Thirdly, whilst the L120 tutors were allocating a mark for 'vocabulary range', they were in fact marking according to a criterion-referenced rubric that did not allow them to give credit for use of vocabulary which was not assumed by, or introduced in, the course itself. It is not possible to know how far they adhered to this stricture, for if it is the case that vocabulary use carries other indicators of overall quality in a text then it is unlikely that markers would be able to focus simply on the words themselves rather than the way they were used. Nevertheless, if the tutors were withholding recognition of low frequency words which were not introduced in the course then this would account for our failure to find a correlation between the use of these words and the marks awarded. This analysis would also account for the correlation we found between tutor marks and medium frequency words in the texts, if it were found to be the case that many of the lexical items introduced in the L120 course were in fact drawn from the medium frequency range.

The fourth reason for the difference between our results and Laufer & Nation's may be put down to the failure of the Academic word list to discriminate amongst the L120 learners, due to the genre of the writing task. The account of the life of a Quebecois fire-fighter is essentially a non-discursive task, capable of a journalistic, almost conversational realisation. Such a text may have very little in common with forms of academic writing in content, intention or degree of abstraction, and therefore may draw on a very small subset of the academic word list. Certainly the overall percentages of words used from this list differs considerably between the English and French learners, with the Haifa students using up to 10% of academic words and the L120 learners only averaging 2.3%.

Whilst our initial results, therefore, do not reproduce Laufer & Nation's, they still suggest that the LFP analysis can discriminate amongst L120 learners of French as assessed by their tutors, as it does between learners of English at Haifa University assessed through a vocabulary test, albeit in a different way, i.e.: through their use of words classed as medium frequency. As the object of the research was to establish whether there are grounds for basing an assessment of the quality of a learner's text on the lexical frequency profile, it was considered worthwhile to see if there were other correlations between the LFP output and the human markers' scores. Having accepted that the different system we had used for classifying word families in French was at least partly responsible for the discrepancy between our study and Laufer & Nation's, we focused on looking for patterns in other areas of the data, such as the total numbers of word types and families used, rather than relative percentages.

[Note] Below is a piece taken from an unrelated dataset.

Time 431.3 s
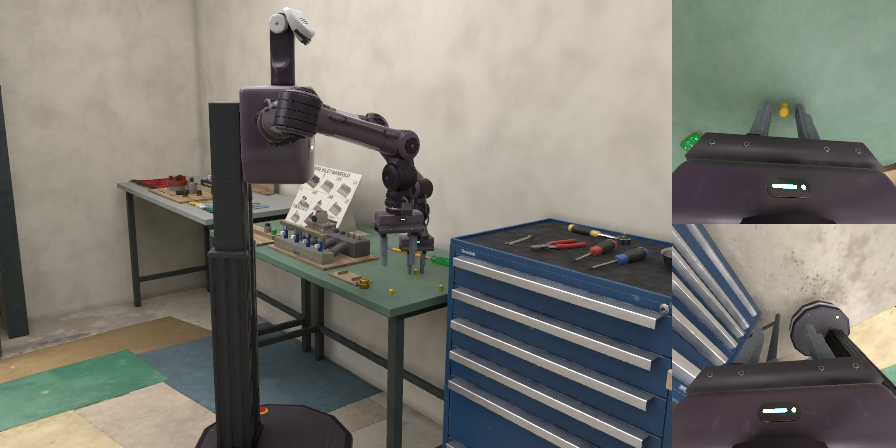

3.4 Discussion of further results

A second round of analysis showed that the most significant measures of difference amongst the L120 learners are in fact those which relate to overall quantities of word types and families used in the texts. Table 4 shows that the learners who received the best marks for range and accuracy tended to be the ones who used the most word types from the medium frequency list (column C), and the most word types (column F) and word families (column G) overall.

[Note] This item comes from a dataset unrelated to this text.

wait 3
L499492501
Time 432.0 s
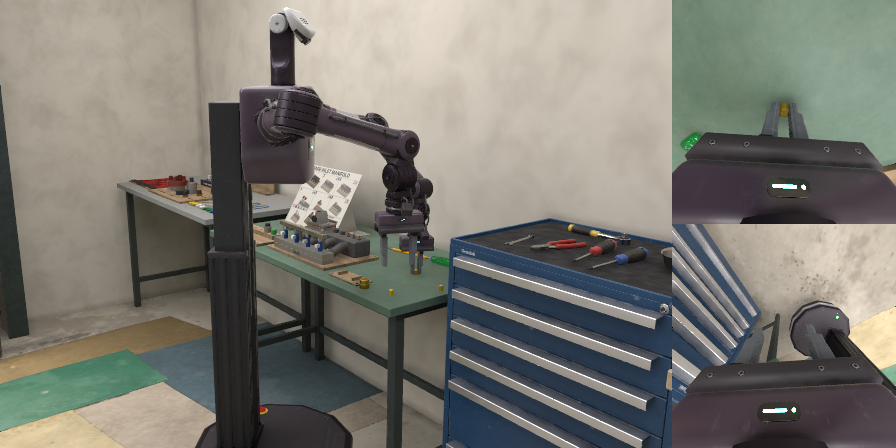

Table 4: Number of word types from 3 frequency bands, and types not in any list correlated against marks for range and accuracy

A.	B. No. 1st 1000 word types Text1	C. No. 2nd 1000 word types Text1	D. No. Academic word types Text1	E. No. 'Not-in-list' word types Text1	F. Total word types	G. Total word families
Range mark/LFP	.38	.56	.05	.19	.46	.45
Accuracy mark/LFP	.38	.53	.1	.25	.48	.49
significance	p=.05	p=<.001			p=<.004	p=<.005

The most significant correlations with tutor marks here occur over numbers of word types from the medium frequency list. This is a result that might be expected if, as we have supposed, the LFP measure does in principle reflect some aspect of text quality in terms of lexical richness, but, as we have suggested, our smaller word families and constraints on the use of low frequency and academic words have shifted the differentiating point from low frequency words to those in the medium frequency range. We believe, in other words, that both tutor marks and lexical frequency profile are identifying the learners who have written prolifically and with the most lexical diversity. Again, if it were possible to show that the L120 'course vocabulary' coincided to some extent with the list of the 2nd 1000 most frequent words in general French we might be able to make the claim that both tutors and lexical frequency profile are rating the learners' actual vocabulary knowledge, but we have not carried the investigation this far. Suffice it to say that, for the purpose of generating some form of feedback to enable students to reflect on the quality of what they have written, the French LFP analysis we have developed would seem to have something to offer. In the following section we briefly describe the way such feedback might work.

4. Feeding the LFP results back to the learner

The feedback system we envisaged was to be used by remote learners, automatically, so it was necessary to incorporate the LFP program into an application which could be accessed through a web browser. A prototype has been developed and is available for demonstration at: http://iet.open.ac.uk/cgi-bin/vat/vat.html - as indicated earlier it has yet to be evaluated with actual learners. An example of the prototype's feedback on a student text is given in appendix A.

The messages this prototype returns to the user are intended to give them an idea of the kind of mark they might get for a text if they submitted it for a given assignment, and also indicate where there is room for improvement in their vocabulary use. The LFP output is capable of indicating whereabouts in a ranking of student essays a particular text might fall, provided the system has knowledge of the way students have been ranked on previous similar tasks. L120 enrols approximately 1000 students each year and the course materials do not change substantially from year to year, with the assignments modified as little as possible, consistent with regulations for awarding credit. This means that an LFP analysis from a set of assignments in one year should still retain relevance to the assignments for the following year. The main factor likely to interfere with this reusability is the genre of the text required for the assignment, as the extent of the LFP analysis's genre-sensitivity is not clear. Whilst the analysis could be expected to differ substantially between an academic essay and a letter home, it is yet to be established whether, for example, presenting essentially the same information as an article in a popular magazine, or as a letter to a friend, would also produce a different lexical frequency profile. This prototype feedback has been based on the assumption that it would not, and that the LFP-based feedback for a given assignment may be enhanced with information about student rankings and marks awarded for previous, similar assignments.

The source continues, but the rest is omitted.